Die unerschrockensten Vertreter dieser Schule trösten sich damit, dass die Nation, wenn sie auch bei abgeschlossener Wirtschaft ärmer wird, dafür mehr zur Gemeinschaft werde (Hitler), oder dass die Anlässe zu äußeren Konflikten sich mit nachlassender Bedeutung des Weltmarkts verringern. Derartige Hoffnungen beweisen nur, dass die Doktrin des Wirtschaftsnationalismus nicht nur reaktionär ist, sondern auch durch und durch utopisch. Bei den ersten Anzeichen einer wirtschaftlichen Wiederbelebung – und diese müssen immerhin auftreten – wird der Kampf um die auswärtigen Märkte ungeahnte Schärfe annehmen. Die frommen Erwägungen über die Vorteile der Autarkie werden sofort über den Haufen geworfen sein, die klugen Pläne nationaler Harmonie werden unter den Tisch fallen. Das bezieht sich nicht nur auf den deutschen Kapitalismus mit seiner explosiven Dynamik oder auf den verspäteten, ungeduldigen und gierigen Kapitalismus Japans, sondern auch auf den bei all seinen neuen Widersprüchen mächtigen Kapitalismus Amerikas.

Die Vereinigten Staaten stellten den vollendetsten Typ der kapitalistischen Entwicklung dar. Das relative Gleichgewicht des unerschöpflich scheinenden inneren Markts sicherte ihnen ein gewaltiges technisches und ökonomisches Übergewicht über Europa. Doch die bloße Tatsache des Eingreifens Amerikas in den Weltkrieg war eine Äußerung des bereits gestörten inneren Gleichgewichts.

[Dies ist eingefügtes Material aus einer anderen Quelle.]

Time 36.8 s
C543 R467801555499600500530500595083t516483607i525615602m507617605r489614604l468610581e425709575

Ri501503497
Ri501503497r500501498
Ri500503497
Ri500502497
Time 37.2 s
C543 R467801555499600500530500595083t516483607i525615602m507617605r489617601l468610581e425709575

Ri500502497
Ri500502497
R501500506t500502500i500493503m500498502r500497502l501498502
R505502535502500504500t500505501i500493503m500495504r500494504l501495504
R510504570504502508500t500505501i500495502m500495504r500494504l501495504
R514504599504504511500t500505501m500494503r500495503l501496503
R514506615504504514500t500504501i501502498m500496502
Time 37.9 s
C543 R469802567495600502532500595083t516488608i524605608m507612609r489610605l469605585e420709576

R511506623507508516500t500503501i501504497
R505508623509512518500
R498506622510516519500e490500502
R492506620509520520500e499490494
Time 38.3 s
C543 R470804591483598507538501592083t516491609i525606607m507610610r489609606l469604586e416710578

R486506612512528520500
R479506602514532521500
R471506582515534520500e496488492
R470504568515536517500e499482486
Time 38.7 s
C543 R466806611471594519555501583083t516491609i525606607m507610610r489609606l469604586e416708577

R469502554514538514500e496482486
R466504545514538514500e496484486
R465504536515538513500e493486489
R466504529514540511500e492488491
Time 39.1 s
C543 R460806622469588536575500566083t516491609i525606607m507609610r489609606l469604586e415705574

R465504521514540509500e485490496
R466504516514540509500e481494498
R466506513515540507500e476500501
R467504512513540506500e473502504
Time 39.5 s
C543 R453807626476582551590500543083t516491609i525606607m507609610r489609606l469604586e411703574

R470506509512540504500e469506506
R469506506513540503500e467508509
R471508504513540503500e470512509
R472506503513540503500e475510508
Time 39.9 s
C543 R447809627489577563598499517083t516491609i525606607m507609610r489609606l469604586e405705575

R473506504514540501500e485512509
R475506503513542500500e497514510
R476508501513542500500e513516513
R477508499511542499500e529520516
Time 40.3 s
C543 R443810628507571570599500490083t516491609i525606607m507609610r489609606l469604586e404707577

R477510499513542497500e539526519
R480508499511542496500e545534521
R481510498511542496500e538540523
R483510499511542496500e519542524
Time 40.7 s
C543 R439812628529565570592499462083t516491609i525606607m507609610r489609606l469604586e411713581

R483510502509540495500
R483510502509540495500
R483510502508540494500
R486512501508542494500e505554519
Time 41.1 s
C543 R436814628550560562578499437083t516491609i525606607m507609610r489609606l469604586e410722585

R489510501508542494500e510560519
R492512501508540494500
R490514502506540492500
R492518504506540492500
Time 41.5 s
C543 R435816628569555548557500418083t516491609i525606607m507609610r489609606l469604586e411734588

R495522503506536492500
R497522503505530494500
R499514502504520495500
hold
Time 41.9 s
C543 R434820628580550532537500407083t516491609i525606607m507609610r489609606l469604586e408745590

Ihrerseits bewirkten die Veränderungen, welche der Krieg in der Struktur der Vereinigten Staaten verursachte, dass der amerikanische Kapitalismus in die Weltarena trat und ihm das zu einer Lebensfrage wurde. Viel spricht dafür, dass dieser Ausweg außerordentlich dramatische Formen annehmen muss

Demokratischer Nationalismus hat seinerzeit die Menschheit vorwärts gebracht Auch heute noch ist er fähig, bis zu einem gewissen Grad in den Kolonialländern des Ostens eine fortschrittliche Rolle zu spielen. Aber der faschistische Nationalismus des Niedergangs bringt nichts als Verderben. Er bereitet nicht die Besänftigung der Wirtschaft im nationalen Rahmen sondern vulkanische Ausbrüche und grandiose Zusammenstöße vor. Alles, was wir da während der letzten dreißig Jahre erlebten, wird sich als eine idyllische Ouvertüre erweisen im Vergleich mit der höllischen Musik, die uns erwartet. Diesmal handelt es sich nicht um einen zeitweiligen Absturz der Wirtschaft sondern um ihre vollständige Verwüstung und um den Zusammenbruch unsrer gesamten Kultur – wenn sich nicht die werktätige und denkende Menschheit rechtzeitig fähig zeigen wird, ihre Produktivkräfte zu beherrschen, sie in Europa und in der Welt zu organisieren.

(Autorisierte Übersetzung aus dem Russischen von Walter Steen [Rudolf Klement].)